The Board also received financial information about Federated, including reports on the compensation and benefits Federated derived from its relationships with the Federated funds. These reports covered not only the fees under the advisory contracts, but also fees received by Federated's subsidiaries for providing other services to the Federated funds under separate contracts (e.g., for serving as the Federated funds' administrator). The reports also discussed any indirect benefit Federated may derive from its receipt of research services from brokers who execute Federated fund trades. In addition, the Board considered the fact that, in order for a fund to be competitive in the marketplace, Federated and its affiliates frequently waived fees and/or reimbursed expenses and have disclosed to fund investors and/or indicated to the Board their intention to do so in the future, where appropriate.

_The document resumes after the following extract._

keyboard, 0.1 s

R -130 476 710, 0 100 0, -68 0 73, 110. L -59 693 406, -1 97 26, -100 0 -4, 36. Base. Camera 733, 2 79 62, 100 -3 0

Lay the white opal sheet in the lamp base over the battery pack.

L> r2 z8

Federated furnished reports, requested by the Senior Officer, that reported revenues on a fund by fund basis and made estimates of the allocation of expenses on a fund by fund basis, using allocation methodologies specified by the Senior Officer. The Senior Officer noted that, although they may apply consistent allocation processes, the inherent difficulties in allocating costs (and the unavoidable arbitrary aspects of that exercise) and the lack of consensus on how to allocate those costs may render such allocation reports unreliable. The allocation reports were considered in the analysis by the Board but were determined to be of limited use.
The Board and the Senior Officer also reviewed a report compiled by Federated comparing profitability information for Federated to other publicly held fund management companies. In this regard, the Senior Officer noted the limited availability of such information, but nonetheless concluded that Federated's profit margins did not appear to be excessive and the Board agreed.
The Senior Officer's evaluation also discussed the notion of possible realization of "economies of scale" as a fund grows larger. The Board considered in this regard that the Adviser has made significant additional investments in areas such as personnel and processes for the portfolio management, compliance, and risk management functions; distribution efforts; and systems technology; that support all of the Federated funds, and that the benefits of these efforts (as well as any economies, should they exist) were likely to be enjoyed by the fund complex as a whole. Finally, the Board also noted the absence of any applicable regulatory or industry guidelines on this subject, which (as discussed in independently prepared materials included in the Senior Officer's evaluation) is compounded by the lack of any common industry practice or general pattern with respect to structuring fund advisory fees with "breakpoints" that serve to reduce the fee as the fund attains a certain size. The Senior Officer did not recommend institution of breakpoints in pricing Federated's fund advisory services at this time.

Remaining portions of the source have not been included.